I was close to tears at several points, and moved to white-hot fury as the programme revealed that one street in Deptford had been saved from the city planners’ bulldozers. In a final irony, it turned out that the street that survived was of housing stock that was at the absolute bottom of the pile. Better streets, one of which contained John Price’s family, were flattened. And now, this street, consisting of tiny terraced houses built for the poorest of the poor in the 19th century, has properties that are on the market for £750,000.
We were treated to the spectacle of an oleaginous estate agent showing a well-to-do couple around one such tiny property. I have never come closer to wanting to hurl something through the television as at that moment. It made me sick to the bottom of my heart.
And while the programme showed some of the new life that has come to Deptford High Street, including the (to me) rather questionable evangelical preacher, I couldn’t help feeling that the programme makers had made the right choice by using the song and words of the evangelical choir to close what was a brilliant example of a documentary.
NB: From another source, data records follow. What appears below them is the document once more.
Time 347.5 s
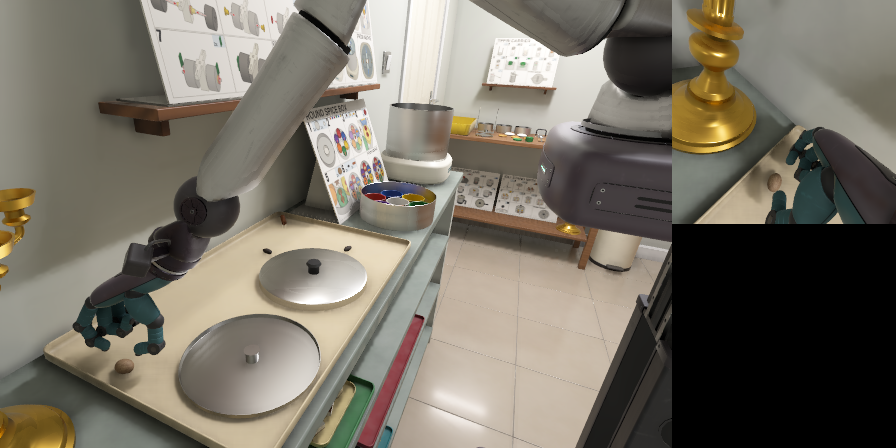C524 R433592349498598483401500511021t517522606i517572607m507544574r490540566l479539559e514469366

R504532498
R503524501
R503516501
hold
The choir sang ‘Will the Circle be Unbroken’ – a bitter comment on how a community was shattered for ever by the Council’s bulldozers. The chorus, ‘There’s a better home a-waitin’ – in the Sky, Lord, in the Sky’ was perhaps a cruel, but knowing, joke about the highrise apartment blocks the Council built. The new slums to be marked as such on the map of a 21st Century Charles Booth, whilst the original community has been scattered to the four winds…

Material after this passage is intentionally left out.